Neuronal plasticity depends on the long journey of non-coding RNA from the nucleus to the synapse – sciencedaily

Creating memories involves more than seeing friends or taking pictures. The brain is constantly adapting to new information and stores memories by making connections between neurons called synapses. The way neurons do this – reaching arm-shaped dendrites to communicate with other neurons – requires a ballet of genes, signaling molecules, cell scaffolding, and protein-building machines.

A new study by scientists at Scripps Research and the Max Planck Florida Institute for Neuroscience finds a central role for a signaling molecule, a long, non-coding RNA that scientists have named ADEPTR.

Using a variety of technologies, including confocal and two-photon microscopy, they follow the movements of ADEPTR, observing its formation, displacement, clumping at the synapse, and activating other proteins when stimulated. ‘a neuron.

Its journey to the confines of a brain cell is made possible by a cell carrier tiptoeing along the microtubule scaffolding of a dendrite. Called motor kinesin, it deposits ADEPTR near the synapse junction, where it activates other proteins.

The team also found that if ADEPTR is silenced, new synapses do not form during stimulation.

The study “Synaptic targeting regulated by lncRNA ADEPTR activity mediates structural plasticity by localizing Sptn1 and AnkB in dendrites”, is published online April 16 in the journal Scientific advances.

Long non-coding RNAs have often been described as “genomic dark matter” because their role in cells has yet to be fully characterized, especially in neurons, says lead author of the study, the neuroscientist Scripps Research Sathyanarayanan Puthanveettil, PhD. The Puthanveettil team discovers that they play a signaling role in neural plasticity – how neurons adapt and change with experience.

“Here, we report the activity-dependent dendritic targeting of a newly transcribed non-coding long RNA to modulate synapse function, and describe its underlying mechanisms,” explains Puthanveettil. “These studies provide new insight into the functions of long non-coding RNAs at the synapse level.”

The first author is Eddie Grinman, a graduate student of the Puthanveettil lab.

Long non-coding RNA is a type of RNA that exceeds 200 nucleotides and does not translate into protein. There are thousands of these long non-coding RNAs in our cells, but in most cases their function is not yet known. What we do know is that in general they tend to stay in the cell nucleus. Some regulate the transcription of genes.

“It was surprising to see a long, non-coding RNA move from the nucleus to the synapse so quickly and with such robustness,” says Grinman.

The hippocampus is the part of the brain where learning, memory and emotions reside. By working on neurons in the mouse hippocampus, the team stimulated the neurons with pharmacological activators of learning-related signaling. They discovered using high-resolution molecular imaging techniques that the long, non-coding RNA ADEPTR was rapidly expressed and transported to the outer arms of the cell. There, ADEPTR molecules interact with proteins that play a role in the structural organization of synapses, proteins called spectrin 1 and ankyrin B.

They found that ADEPTR became downregulated if exposed to an inhibitory neurotransmitter, GABA.

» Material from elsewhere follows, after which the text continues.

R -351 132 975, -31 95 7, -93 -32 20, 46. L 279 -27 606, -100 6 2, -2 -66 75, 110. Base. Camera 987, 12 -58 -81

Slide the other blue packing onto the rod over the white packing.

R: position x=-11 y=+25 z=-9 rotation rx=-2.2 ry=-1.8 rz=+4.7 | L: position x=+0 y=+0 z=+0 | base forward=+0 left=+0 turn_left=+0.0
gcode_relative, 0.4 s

“These findings add another layer of complexity in the modulation and plasticity of synapses,” says Puthanveettil. “Synaptically localized long non-coding RNAs are important regulators of adaptive neuronal function.”

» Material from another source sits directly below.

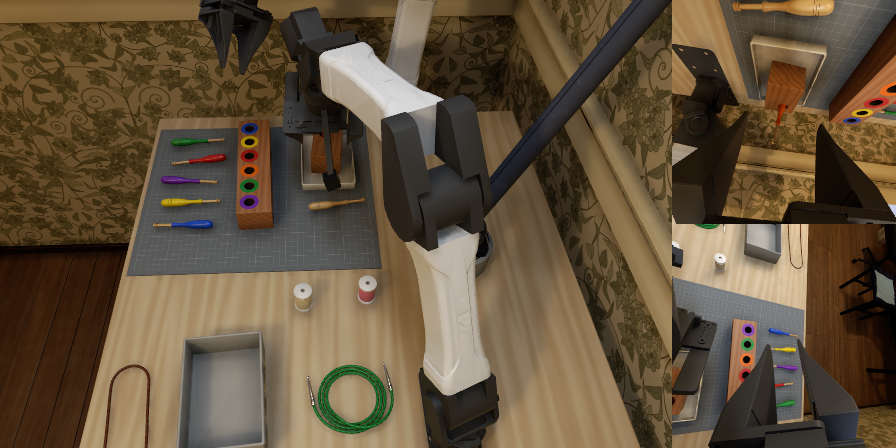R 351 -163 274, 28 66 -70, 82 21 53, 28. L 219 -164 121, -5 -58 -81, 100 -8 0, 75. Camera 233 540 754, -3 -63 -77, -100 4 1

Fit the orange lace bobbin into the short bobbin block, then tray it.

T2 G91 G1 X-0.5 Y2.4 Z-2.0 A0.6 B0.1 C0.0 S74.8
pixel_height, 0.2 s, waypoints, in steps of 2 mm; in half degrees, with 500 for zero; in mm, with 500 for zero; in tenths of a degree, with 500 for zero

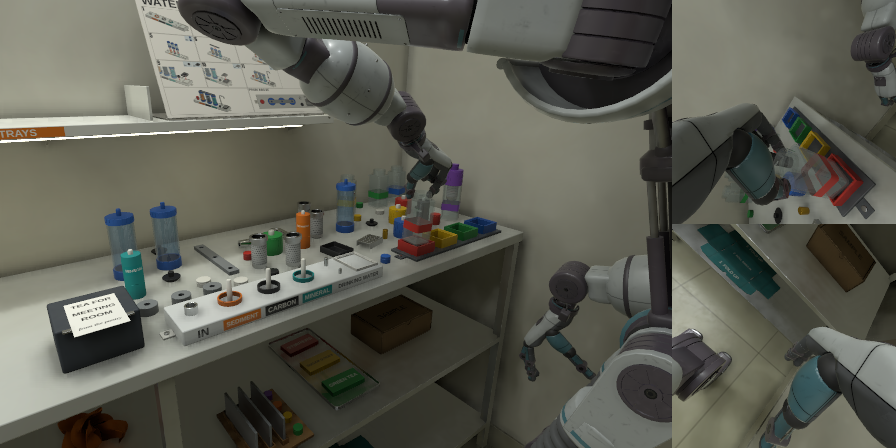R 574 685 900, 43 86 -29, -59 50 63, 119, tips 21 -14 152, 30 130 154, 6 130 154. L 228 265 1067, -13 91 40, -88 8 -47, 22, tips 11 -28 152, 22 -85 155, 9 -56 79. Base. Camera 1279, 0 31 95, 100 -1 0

In the future, the team intends to continue to characterize how stimulation affects neural plasticity. In addition, the authors hope to learn more about the role of ADEPTR in vivo.

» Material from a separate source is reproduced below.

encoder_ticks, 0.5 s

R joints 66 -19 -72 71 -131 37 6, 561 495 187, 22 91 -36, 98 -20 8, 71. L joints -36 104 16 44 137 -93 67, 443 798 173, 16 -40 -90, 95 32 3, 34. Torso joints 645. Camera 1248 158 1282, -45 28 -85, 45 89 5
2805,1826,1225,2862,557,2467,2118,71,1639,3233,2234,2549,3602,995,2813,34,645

“It would be interesting to know what role ADEPTR plays in forming new memories in living organisms,” says Grinman.

The work reveals one of the most fundamental processes of learning and memory, adapting to changing information and circumstances.

“Neural plasticity is what allows us to learn, respond to stimuli, and create long-term memories,” says Puthanveettil. “There is still a lot to learn about the magnificent complexity of this fundamental biological process.”